画像はレスポンシブ(ryの手抜きイメージ

昔アサインされていた、“困ったちゃん”なとある大手企業のWebデザイン案件のお話。

レスポンシブ神話に惹かれてしまったのか、表組や今さら流行らない2000年代かよ~と哀愁漂うような3カラムのゴテゴテした作りのページで、しかもなんとレスポンシブでブレイブポイントが5つもある・・・。

しかもBtoB商材ばっかりだから、PCとスマホ以外のデバイス、すなわちゲーム機やその他の中途半端な解像度を持つネット端末で閲覧されることなどほぼゼロと言っていいのに、5つのブレイクポイントでデザインするのを盲目的に素晴らしいことと考えているようだった。

いやいや、こんな昭和体質の企業はそこら中に転がっているのである。

レスポンシブWebデザインwは妥協と手抜きの産物

レスポンシブWebデザイン、略してRWD(最初はガンダムかなんかの略語かと思った)が何なのかはという基礎知識はここでは面倒だから説明しない。

その上で言いたいのは、RWDは妥協と手抜きの産物であるということ。異論は認める。1万サイトあれば1万通り考え方があって当然だからだ。
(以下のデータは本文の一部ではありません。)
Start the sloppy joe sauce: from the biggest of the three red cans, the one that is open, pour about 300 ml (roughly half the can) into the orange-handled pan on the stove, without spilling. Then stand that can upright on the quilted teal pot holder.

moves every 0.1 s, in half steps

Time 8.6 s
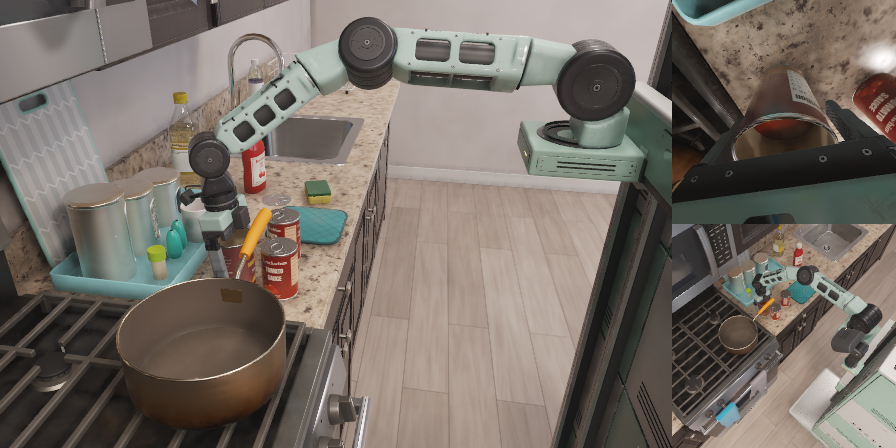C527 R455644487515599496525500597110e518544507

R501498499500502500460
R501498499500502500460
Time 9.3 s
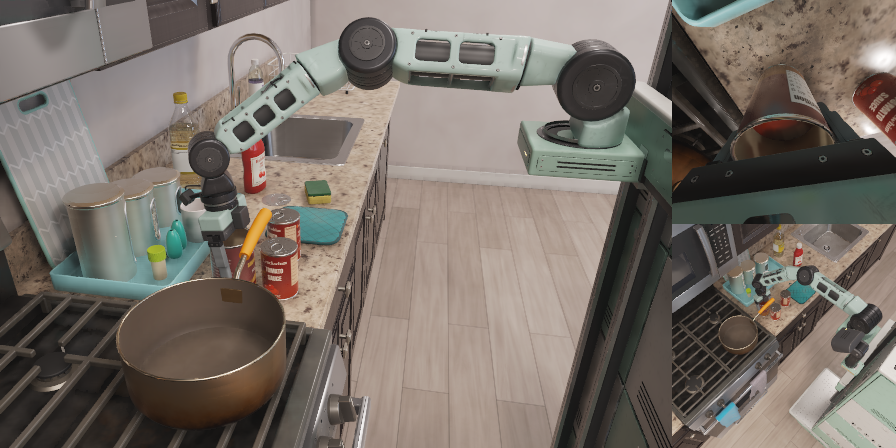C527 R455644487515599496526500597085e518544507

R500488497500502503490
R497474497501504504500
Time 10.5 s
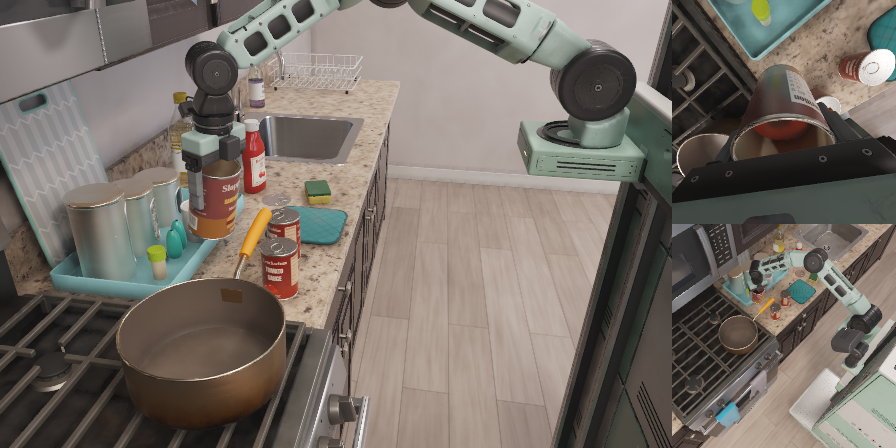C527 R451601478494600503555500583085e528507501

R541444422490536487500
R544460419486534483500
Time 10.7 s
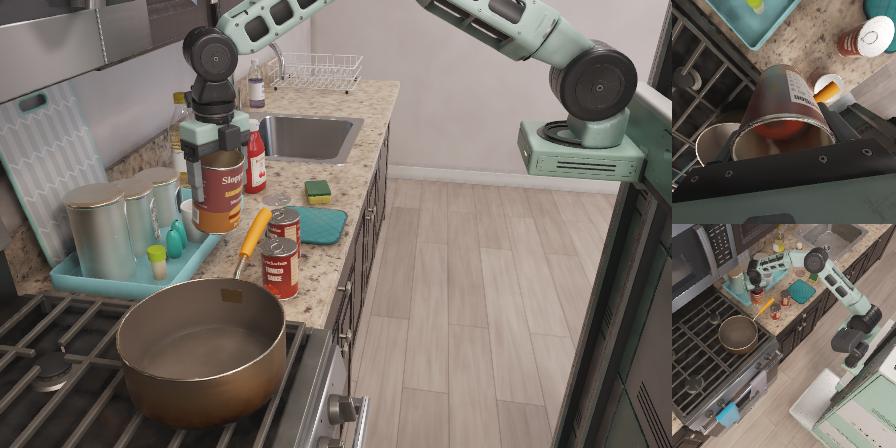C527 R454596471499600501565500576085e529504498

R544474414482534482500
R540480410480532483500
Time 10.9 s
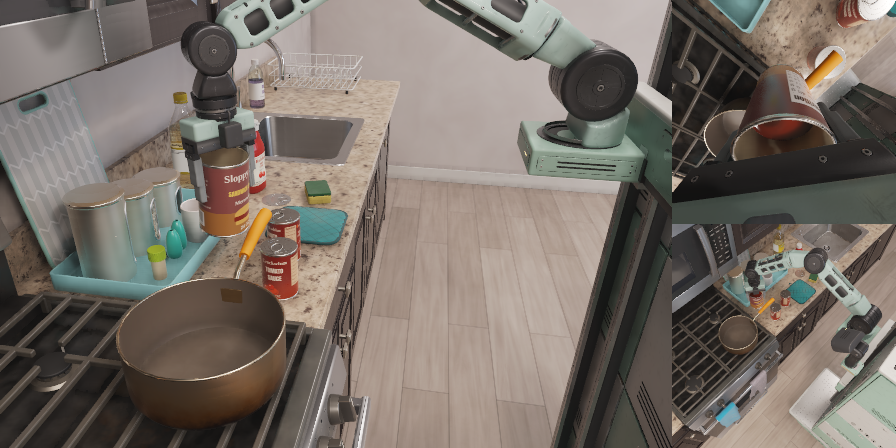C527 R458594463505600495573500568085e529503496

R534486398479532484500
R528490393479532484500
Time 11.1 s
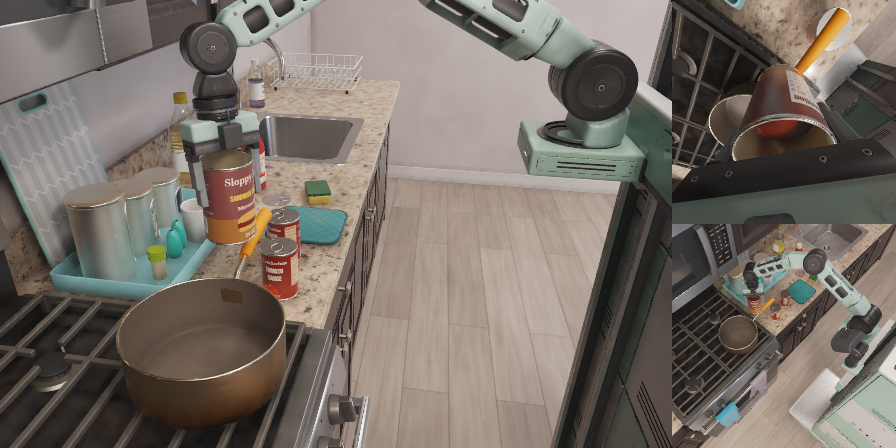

独自の考え方がないなら、それこそ手抜きである。

事実、BtoC向けの誰もが使っているようなグルメ予約サイト、ショッピングサイトなどでは、ユーザビリティやデザインを突き詰めるために、PCとスマホでHTMLからデザインを分けていることが多い。

一般的に机に向かってきちんと使われることが多いPC向けサイトと、歩きながら閲覧されるスマホサイト(良い子は立ち止まって閲覧しよう)では、求められる情報量や情報の順番、機能、視覚的なデザインなどが違わなければならない。

RWDで必ず陥る甘い罠とRWDに向くページ

RWDは1つのHTMLを全部のデバイスで使いまわす手法でしかないから、そこには矛盾と混沌が生まれる運命がある。そして、その運命からは逃れられない。
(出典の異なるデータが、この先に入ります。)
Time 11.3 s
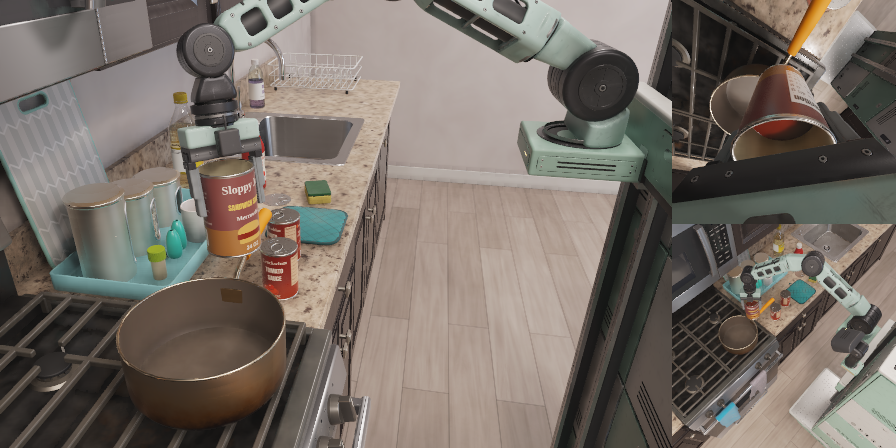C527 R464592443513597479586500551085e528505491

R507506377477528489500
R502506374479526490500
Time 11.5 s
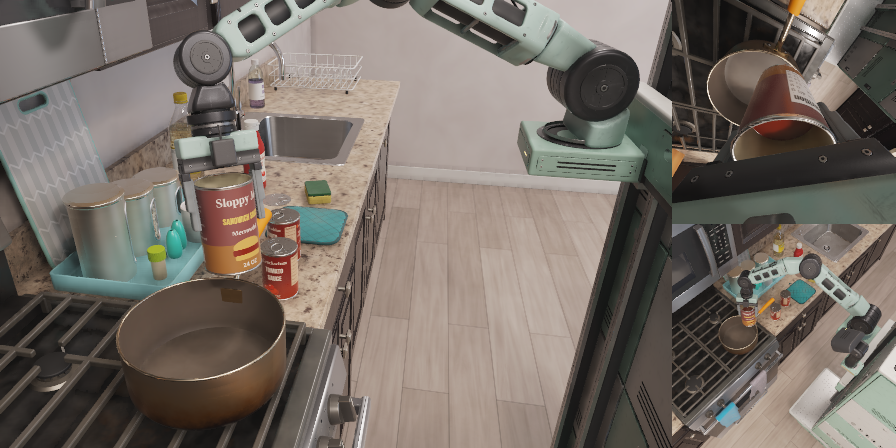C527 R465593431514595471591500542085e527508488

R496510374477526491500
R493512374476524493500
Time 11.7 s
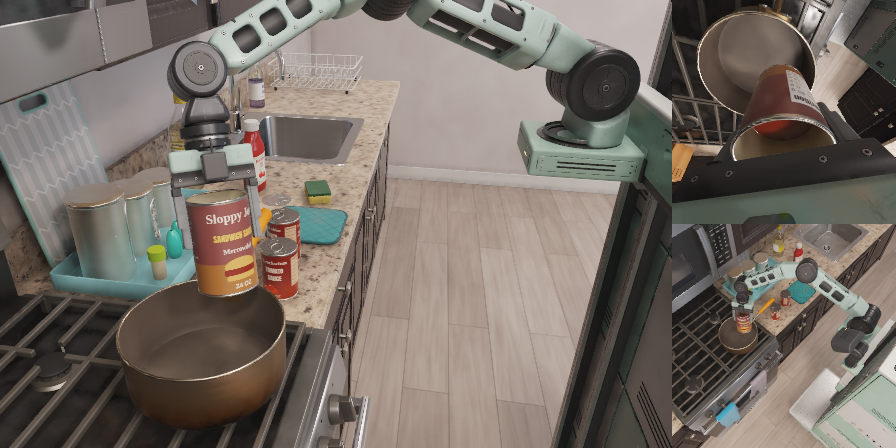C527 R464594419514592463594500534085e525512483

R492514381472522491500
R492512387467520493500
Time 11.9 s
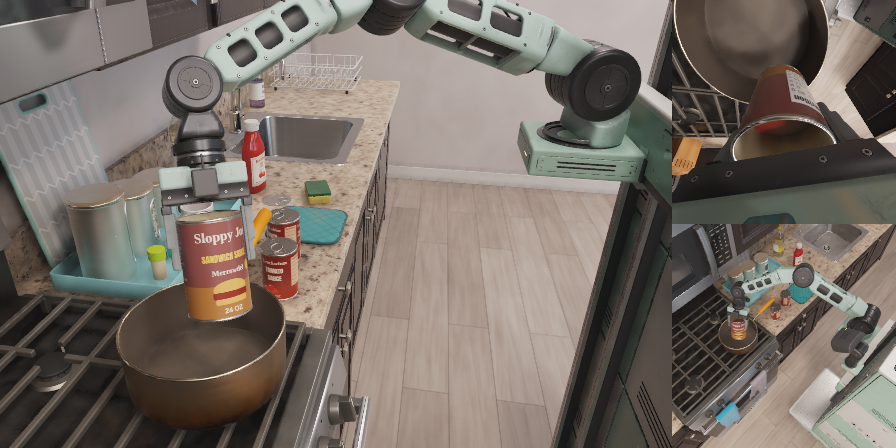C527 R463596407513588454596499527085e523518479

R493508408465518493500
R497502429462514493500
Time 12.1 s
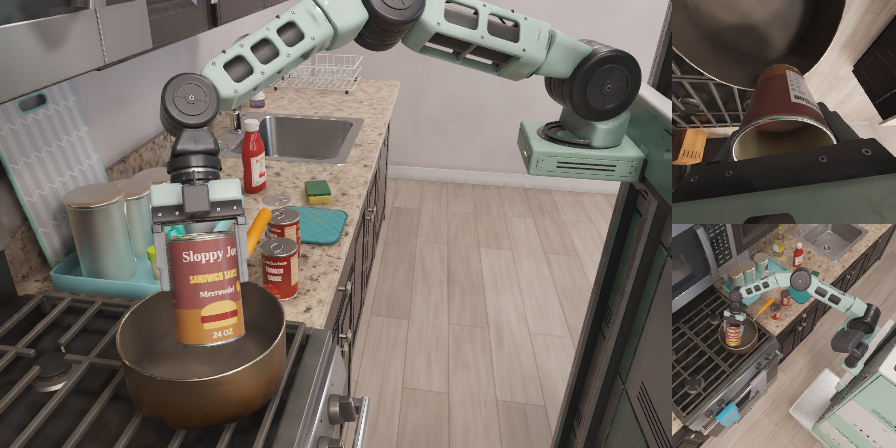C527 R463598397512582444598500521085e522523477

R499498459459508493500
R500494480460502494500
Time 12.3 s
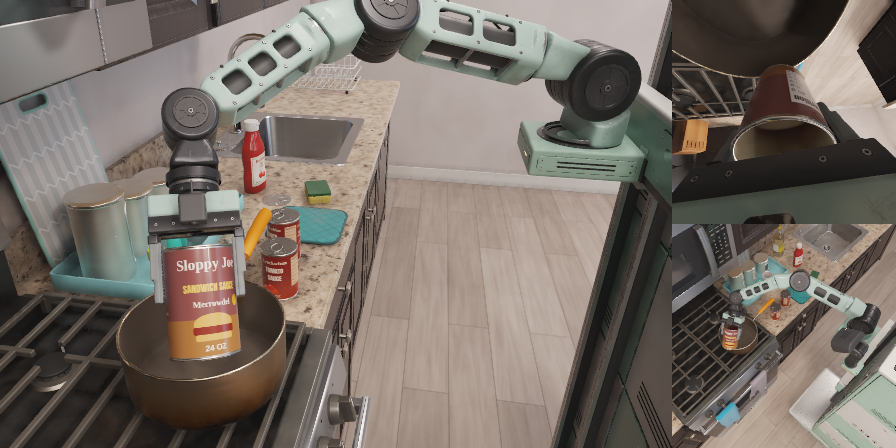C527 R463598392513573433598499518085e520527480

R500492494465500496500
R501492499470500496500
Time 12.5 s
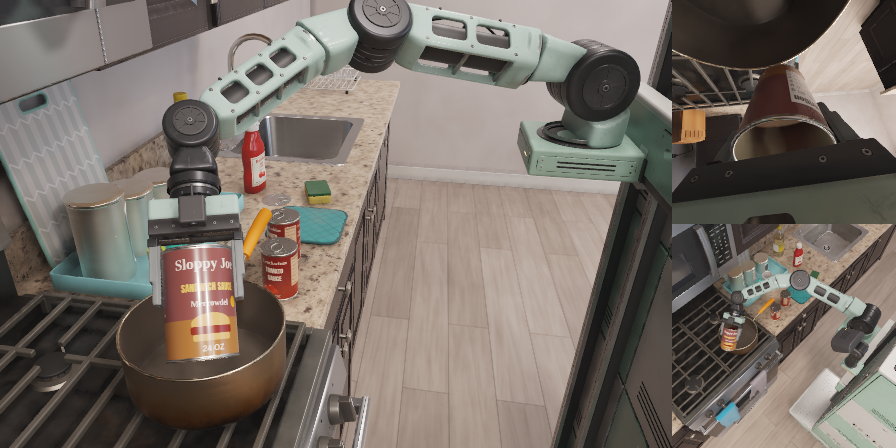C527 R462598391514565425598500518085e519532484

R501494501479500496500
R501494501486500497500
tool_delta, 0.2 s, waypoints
盲目的にRWDが優れていると考えているダメ管理職とかダメWeb担当者はそのことを理解しなければ始まらないだろう。

もっとも、RWDがとても優れている部分がある。

それは、前述のように妥協と手拭きをしたい場合だ。

世の中には短期間で可能な限りスピード勝負で作った方がよいWebページというのがある。

ブログでなるべくリアルタイムに発信したい情報や、新製品の紹介やキャンペーンなどで作るLPの類だ。細かなユーザビリティなんかよりも、大雑把でよいからできるだけ多くのデバイスに1つのHTMLソースで情報を提供したい場合である。
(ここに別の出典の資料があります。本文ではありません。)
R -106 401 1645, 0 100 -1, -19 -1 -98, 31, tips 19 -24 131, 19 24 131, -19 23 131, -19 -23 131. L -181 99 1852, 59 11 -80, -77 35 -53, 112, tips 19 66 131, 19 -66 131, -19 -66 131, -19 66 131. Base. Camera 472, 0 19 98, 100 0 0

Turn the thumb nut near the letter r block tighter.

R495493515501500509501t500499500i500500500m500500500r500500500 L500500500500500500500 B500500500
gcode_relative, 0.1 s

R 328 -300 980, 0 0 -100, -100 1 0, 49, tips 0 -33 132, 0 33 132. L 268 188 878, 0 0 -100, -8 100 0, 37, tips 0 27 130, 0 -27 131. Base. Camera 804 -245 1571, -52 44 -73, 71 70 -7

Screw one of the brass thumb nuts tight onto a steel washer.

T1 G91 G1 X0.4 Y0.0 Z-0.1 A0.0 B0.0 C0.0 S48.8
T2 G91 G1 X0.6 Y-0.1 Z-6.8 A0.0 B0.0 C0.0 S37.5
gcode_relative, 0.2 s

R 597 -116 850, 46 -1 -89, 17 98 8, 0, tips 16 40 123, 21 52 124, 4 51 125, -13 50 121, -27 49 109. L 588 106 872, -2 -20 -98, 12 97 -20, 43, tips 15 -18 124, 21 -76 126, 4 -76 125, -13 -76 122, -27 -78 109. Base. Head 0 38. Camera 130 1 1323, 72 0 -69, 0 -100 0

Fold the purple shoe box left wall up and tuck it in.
そう考えると、やはり大企業の製品紹介などのゴテゴテしたページがRWDで5つのブレイクポイントで作られているというのは、ナンセンスではないかなと思ってしまう節があるのだ。

とは言っても、RWD古いよ、ダサいよとは大きな声では言えないのが現在のWebであって、とりあえずBootstrapとか、あの手の手法は消滅に向かってくれているのが救いかな。

※当記事は小学生の感想文レベルであり、なんのエビデンスwもないので他人の意見を考えずもせずに鵜呑みにしがちな典型的現代人な方は注意されたし。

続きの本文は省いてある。